A European Union Trademark (EUTM) application can be refused on several grounds. One of those is laid down in article 8, No. 1, (b) of the EU trademark Regulation (EUTMR), consisting in the existence of a likelihood of confusion on the part of the public in the territory in which the earlier trademark is protected, due to its identity with, or similarity to, the earlier trademark and the identity or similarity of the goods or services covered by the trademarks.
This ground for refusal has four main requirements: i) the existence of an earlier trademark; ii) the similarity of goods and services covered by the trademarks at conflict; iii) the similarity between the signs, and iv) the existence of a likelihood of confusion on the part of the public.
Each of these requirements bears several relevant aspects. When comparing two trademarks, their visual, phonetic, and conceptual similarities must be considered.
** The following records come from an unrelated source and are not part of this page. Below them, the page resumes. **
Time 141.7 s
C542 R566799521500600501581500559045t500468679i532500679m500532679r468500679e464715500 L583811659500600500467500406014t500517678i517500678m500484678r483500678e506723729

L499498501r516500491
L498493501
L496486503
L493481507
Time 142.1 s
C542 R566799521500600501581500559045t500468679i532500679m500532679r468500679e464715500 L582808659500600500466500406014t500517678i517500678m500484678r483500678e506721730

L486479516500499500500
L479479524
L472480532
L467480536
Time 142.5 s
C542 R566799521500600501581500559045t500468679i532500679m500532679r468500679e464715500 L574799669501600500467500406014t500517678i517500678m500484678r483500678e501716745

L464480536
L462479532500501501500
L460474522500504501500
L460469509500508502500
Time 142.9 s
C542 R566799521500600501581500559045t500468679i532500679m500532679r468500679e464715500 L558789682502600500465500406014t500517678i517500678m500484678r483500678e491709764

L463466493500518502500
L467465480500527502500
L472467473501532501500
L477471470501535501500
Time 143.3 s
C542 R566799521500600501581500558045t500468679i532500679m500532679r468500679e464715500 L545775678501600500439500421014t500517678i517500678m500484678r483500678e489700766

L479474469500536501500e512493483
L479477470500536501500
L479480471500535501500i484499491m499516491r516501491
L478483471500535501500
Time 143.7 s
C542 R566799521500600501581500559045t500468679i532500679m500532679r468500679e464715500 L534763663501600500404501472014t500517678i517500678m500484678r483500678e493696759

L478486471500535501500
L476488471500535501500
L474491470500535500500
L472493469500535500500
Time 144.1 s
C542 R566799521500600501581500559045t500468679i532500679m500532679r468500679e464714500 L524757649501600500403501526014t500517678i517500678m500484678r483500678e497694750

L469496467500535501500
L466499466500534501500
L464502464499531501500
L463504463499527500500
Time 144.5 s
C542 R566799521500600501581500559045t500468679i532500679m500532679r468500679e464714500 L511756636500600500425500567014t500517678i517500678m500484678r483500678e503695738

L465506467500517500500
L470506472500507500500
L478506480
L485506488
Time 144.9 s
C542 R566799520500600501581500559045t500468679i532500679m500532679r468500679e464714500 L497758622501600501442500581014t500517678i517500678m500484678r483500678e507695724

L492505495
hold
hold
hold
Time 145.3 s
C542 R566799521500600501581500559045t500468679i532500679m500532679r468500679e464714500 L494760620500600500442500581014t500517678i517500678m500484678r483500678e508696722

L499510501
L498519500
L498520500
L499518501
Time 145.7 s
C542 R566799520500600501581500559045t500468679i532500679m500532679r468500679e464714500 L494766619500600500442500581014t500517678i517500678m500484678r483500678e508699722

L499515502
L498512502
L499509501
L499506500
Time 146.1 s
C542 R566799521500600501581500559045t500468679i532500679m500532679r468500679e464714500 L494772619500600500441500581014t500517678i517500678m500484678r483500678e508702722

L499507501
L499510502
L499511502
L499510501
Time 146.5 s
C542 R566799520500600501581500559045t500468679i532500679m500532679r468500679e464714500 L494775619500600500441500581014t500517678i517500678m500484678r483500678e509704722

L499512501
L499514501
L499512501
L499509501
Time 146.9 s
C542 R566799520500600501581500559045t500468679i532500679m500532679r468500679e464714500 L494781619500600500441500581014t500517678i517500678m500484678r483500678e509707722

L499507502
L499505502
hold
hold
This article focuses on the importance of the conceptual comparison of EUTMs, more specifically on the impact of conceptual differences, and on the not-so-well-known principle of neutralisation.
Shall two trademarks be considered relevantly similar if they are visually and phonetically similar but conceptually very different? Shall the trademark “Picaro” be considered relevantly similar to “Picasso”? This was the question that led the Court of Justice of the European Union (CJEU) to adopt the principle of neutralisation.
In its decision from January 12, 2006, C‑361/04, Picaro, EU:C:2006:25, § 20, the court held that: “where the meaning of at least one of the two signs at issue is clear and specific so that it can be grasped immediately by the relevant public, the conceptual differences observed between those signs may counteract the visual and phonetic similarities between them.”
In other words, when the “meaning of at least one of the two signs at issue is clear and specific so that it can be grasped immediately by the relevant public”, the visual and phonetic similarities may be neutralised.
"Shall the trademark “Picaro” be considered relevantly similar to “Picasso”? This was the question that led the Court of Justice of the European Union (CJEU) to adopt the principle of neutralisation."
In that case, the CJEU considered (§ 27) that, “confronted with the word sign Picasso, the relevant public inevitably [would see] in it a reference to the painter and that, given the painter’s renown with that public, that particularly rich conceptual reference [was] such as greatly to reduce the resonance with which, in [that] case, the sign [was] endowed as a mark, among others, of motor vehicles.”
This principle was also addressed in other cases, such as in the decision from the CJEU on October 5, 2017, C‑437/16 P, Chempioil/Champion et al, EU:C:2017:737, and in the decision by the EU General Court (EUGC) from March 17, 2004, T‑183/02 & T‑184/02, Mundicolor/Mundicor EU:T:2004:79.
In the former case, the trademarks in comparison were Chempioil and Champion. The CJEU decided that the word ‘champion’ has a clear and specific meaning that would be understood by the relevant public.
This was due to its extensive use in various fields such as the arts, literature, cinema, music or sport. Therefore, despite the visual and phonetic similarities between the signs, the CJEU decided that the consumer would make a distinction between them due to the clear concept conveyed by the word ‘champion’. Thus, the visual and phonetic similarities of the signs were offset (neutralised) by that conceptual difference (§ 31, 46-47 and 55).
"(...) the principle of neutralisation can be summarised as having the following requirements: a) at least one of the signs at conflict must have a meaning; b) that meaning must be clear and specific; c) so that it can be grasped immediately; d) by the relevant public."
On the other hand, in the case that opposed the signs Mundicolor and Mundicor, the General Court decided that the principle of neutralisation was not applicable, because while ‘Mundicolor’ could be deemed evocative of ‘colours of the world’ or ‘the world in colours’ for the relevant public in the case, it could not be regarded as having a clear and specific meaning.
In the mark Mundicor, the same prefix ‘mundi’ was complemented by the suffix ‘cor’, a term that was considered to have no meaning for the relevant public. Therefore, despite the evocative nature of the prefix ‘mundi’ (world), the latter sign was devoid of any concept for the relevant public. As neither of the signs had a clear and specific meaning likely to be grasped immediately by the public, any conceptual difference between them was not such to neutralise their visual and phonetic similarities (§ 90-99).
From these decisions, the principle of neutralisation can be summarised as having the following requirements: a) at least one of the signs at conflict must have a meaning; b) that meaning must be clear and specific; c) so that it can be grasped immediately; d) by the relevant public.
This means that: a) it is not necessary that both signs have a meaning; b) the meaning must be assessed by having the relevant public as reference; c) any word that is merely evocative of a meaning cannot produce a conceptual difference able to relevantly impact the comparison of the signs, this is, to be able to neutralise visual and phonetic similarities.